CHRISTIAN FELRA: I'm Christian Felra, leader of Cherry Bekaert's Government & Public Sector industry team.

KIMBERLY KAC: Welcome everyone to "The American Rescue Plan Act: The Last-Minute Effort," episode 8 of our Grants Management podcast series. I'm Kimberly Kac, a grants management enthusiast and proud member of a brilliant team of professionals providing end-to-end solutions and support for the grant life cycle.

CAT KISER: Thank you. My name is Cat Kiser. I am the Grants Management Solutions Lead and Advisory Manager over the grants management section at Cherry Bekaert.

PAULA HELER: I am Paula Heler, a senior associate on the grants management team.

CAT KISER: You don't get to be introduced as the new person anymore; you're seasoned now. We're just going to roll forward.

KIMBERLY KAC: This podcast is for any entity that has received American Rescue Plan Act funding (ARPA), and specifically for state and local fiscal recovery funds (SLFRF).
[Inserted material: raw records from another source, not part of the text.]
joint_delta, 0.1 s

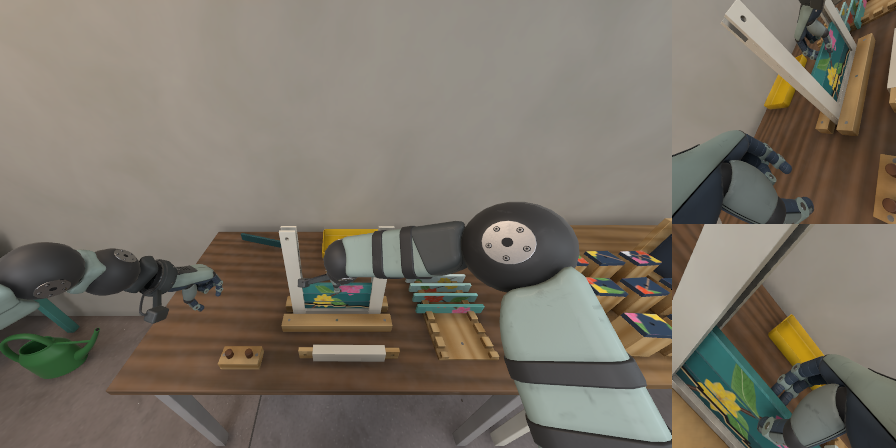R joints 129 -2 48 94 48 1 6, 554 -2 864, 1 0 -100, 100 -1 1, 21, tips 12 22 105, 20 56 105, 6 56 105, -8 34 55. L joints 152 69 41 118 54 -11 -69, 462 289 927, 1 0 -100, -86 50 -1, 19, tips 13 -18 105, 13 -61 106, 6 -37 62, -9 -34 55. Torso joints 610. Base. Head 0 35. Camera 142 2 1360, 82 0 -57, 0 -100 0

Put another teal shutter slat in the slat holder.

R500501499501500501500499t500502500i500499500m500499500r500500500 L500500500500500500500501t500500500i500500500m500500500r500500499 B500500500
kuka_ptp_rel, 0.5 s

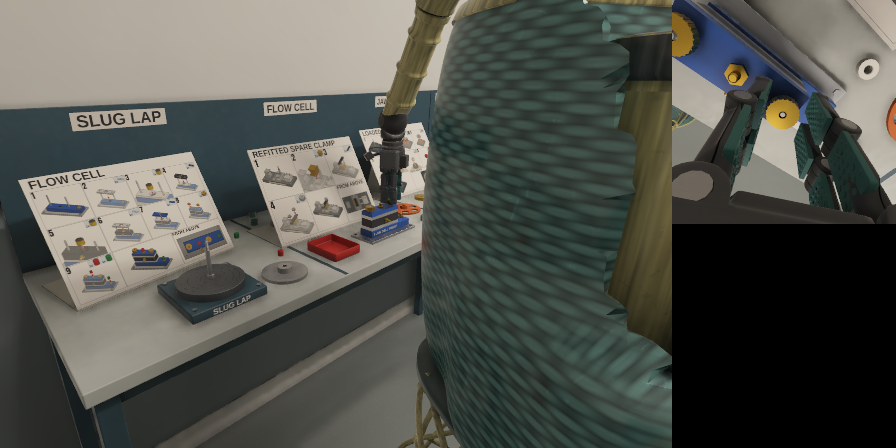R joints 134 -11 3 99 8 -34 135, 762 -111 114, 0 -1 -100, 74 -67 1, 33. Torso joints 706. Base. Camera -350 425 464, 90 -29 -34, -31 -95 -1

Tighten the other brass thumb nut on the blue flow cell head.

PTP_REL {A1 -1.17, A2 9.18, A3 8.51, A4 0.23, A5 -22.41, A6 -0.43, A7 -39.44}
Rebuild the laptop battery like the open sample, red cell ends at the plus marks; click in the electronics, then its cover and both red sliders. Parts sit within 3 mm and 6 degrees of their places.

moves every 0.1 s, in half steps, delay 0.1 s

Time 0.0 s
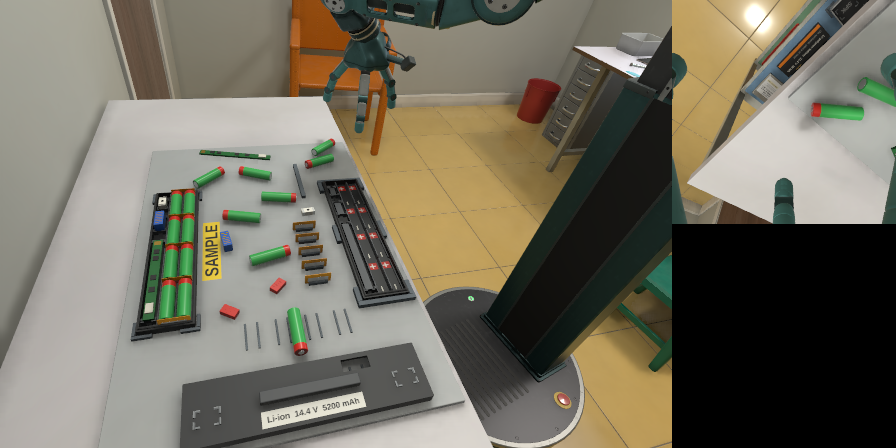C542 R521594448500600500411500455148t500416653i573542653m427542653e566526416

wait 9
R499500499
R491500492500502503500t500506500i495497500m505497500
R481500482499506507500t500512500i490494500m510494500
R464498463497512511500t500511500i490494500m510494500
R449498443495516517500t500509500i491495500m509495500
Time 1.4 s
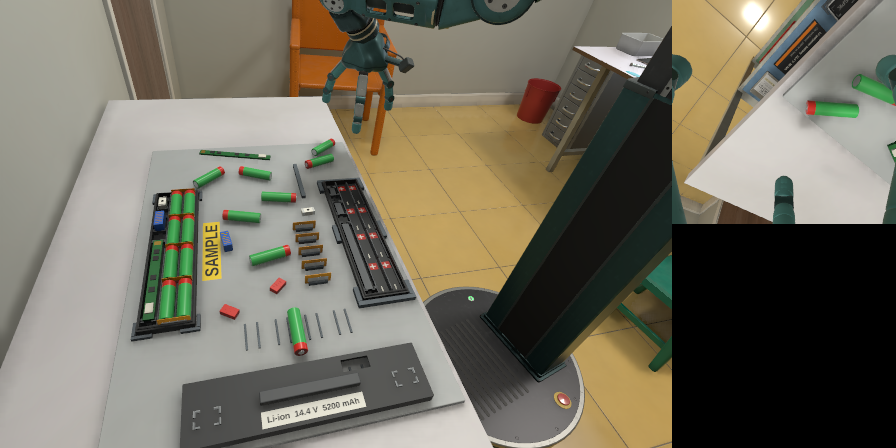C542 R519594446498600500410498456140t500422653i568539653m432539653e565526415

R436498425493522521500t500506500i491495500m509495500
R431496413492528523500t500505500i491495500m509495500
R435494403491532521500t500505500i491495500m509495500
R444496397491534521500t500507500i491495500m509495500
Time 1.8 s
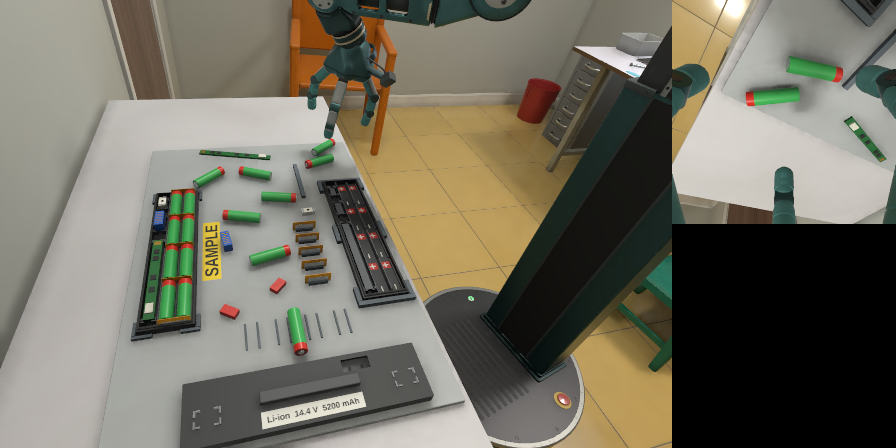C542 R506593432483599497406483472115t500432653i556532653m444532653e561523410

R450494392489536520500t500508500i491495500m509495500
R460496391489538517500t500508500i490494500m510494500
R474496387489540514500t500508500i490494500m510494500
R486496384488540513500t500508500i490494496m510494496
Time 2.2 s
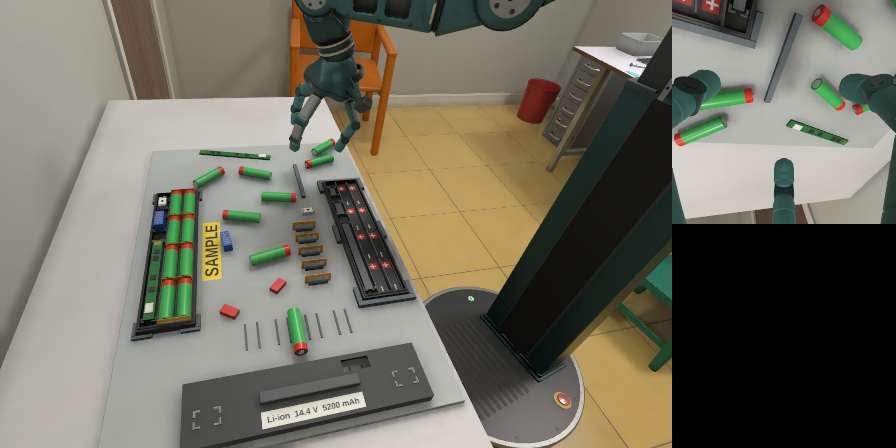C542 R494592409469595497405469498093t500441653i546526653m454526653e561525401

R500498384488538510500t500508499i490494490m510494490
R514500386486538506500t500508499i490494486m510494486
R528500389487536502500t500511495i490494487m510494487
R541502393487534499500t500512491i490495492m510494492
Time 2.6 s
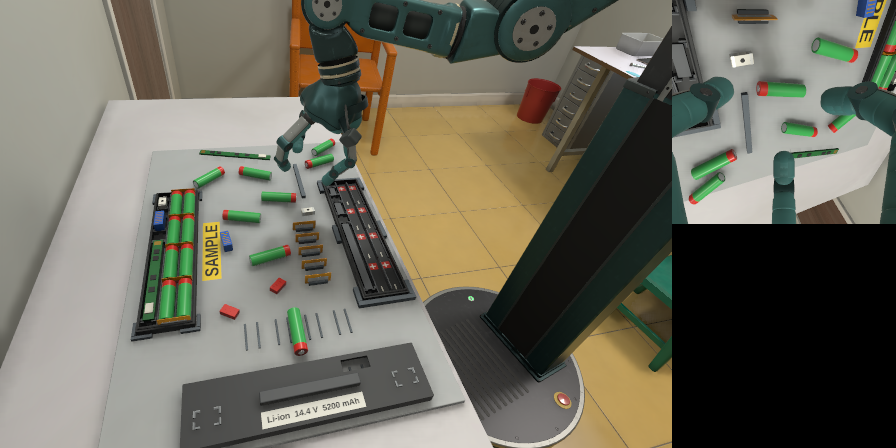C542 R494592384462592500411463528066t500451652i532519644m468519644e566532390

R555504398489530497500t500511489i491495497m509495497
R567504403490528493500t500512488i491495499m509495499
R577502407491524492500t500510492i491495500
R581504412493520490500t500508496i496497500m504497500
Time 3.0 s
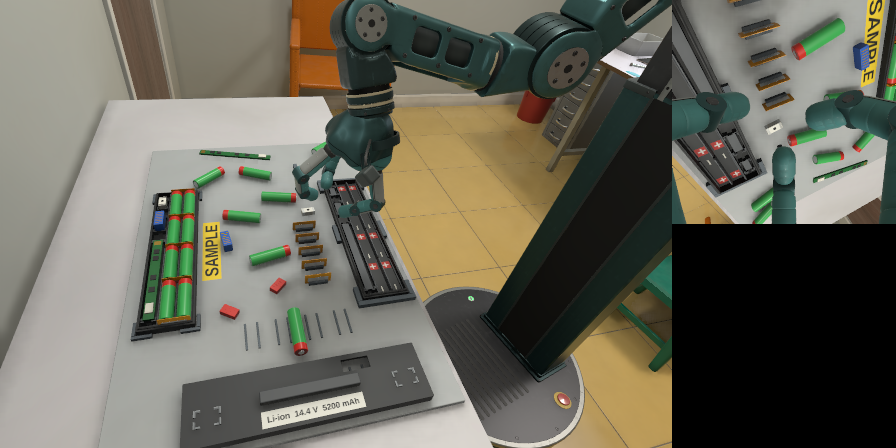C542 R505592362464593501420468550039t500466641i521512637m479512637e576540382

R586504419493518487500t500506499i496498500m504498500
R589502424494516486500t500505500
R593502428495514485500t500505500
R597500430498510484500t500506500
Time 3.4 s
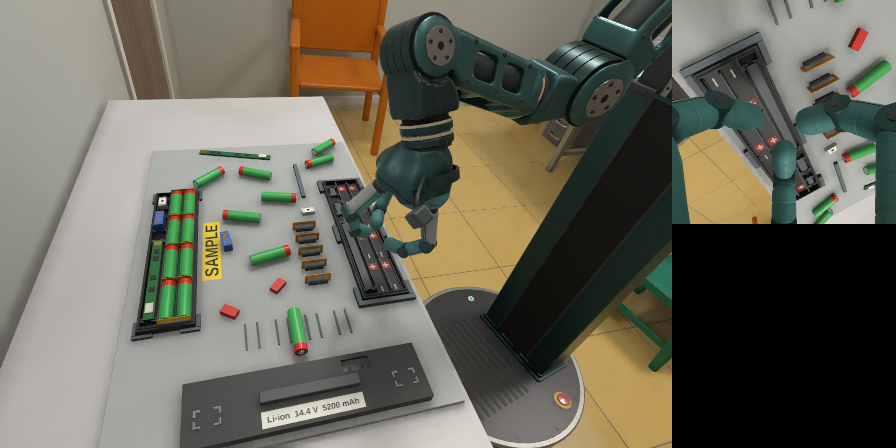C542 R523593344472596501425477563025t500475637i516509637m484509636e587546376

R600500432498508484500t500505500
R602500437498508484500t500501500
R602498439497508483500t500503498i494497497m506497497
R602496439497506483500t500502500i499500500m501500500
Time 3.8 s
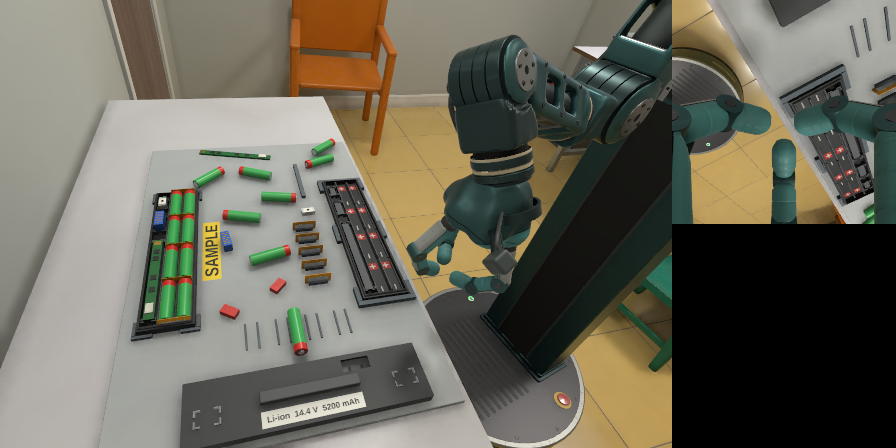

The acronym SLFRF doesn't exactly roll off the tongue, but we're going to stick with SLFRF.

KIMBERLY KAC: Let's start with discussing the deadlines. There are two major deadlines that organizations that have received SLFRF funding need to be aware of. The first is the obligations deadline, which is December 31, 2024.

KIMBERLY KAC: That is why we called this podcast "The Last-Minute Effort." We are coming down to the last minute to obligate those ARPA funds. In this case, we're talking about non-revenue replacement funds, and our focus is on recipients who have received more than $10 million in ARPA funding.

KIMBERLY KAC: Why is this obligations deadline so important? I know recipients have some time left to spend the funds, but what does "obligate" mean in this context?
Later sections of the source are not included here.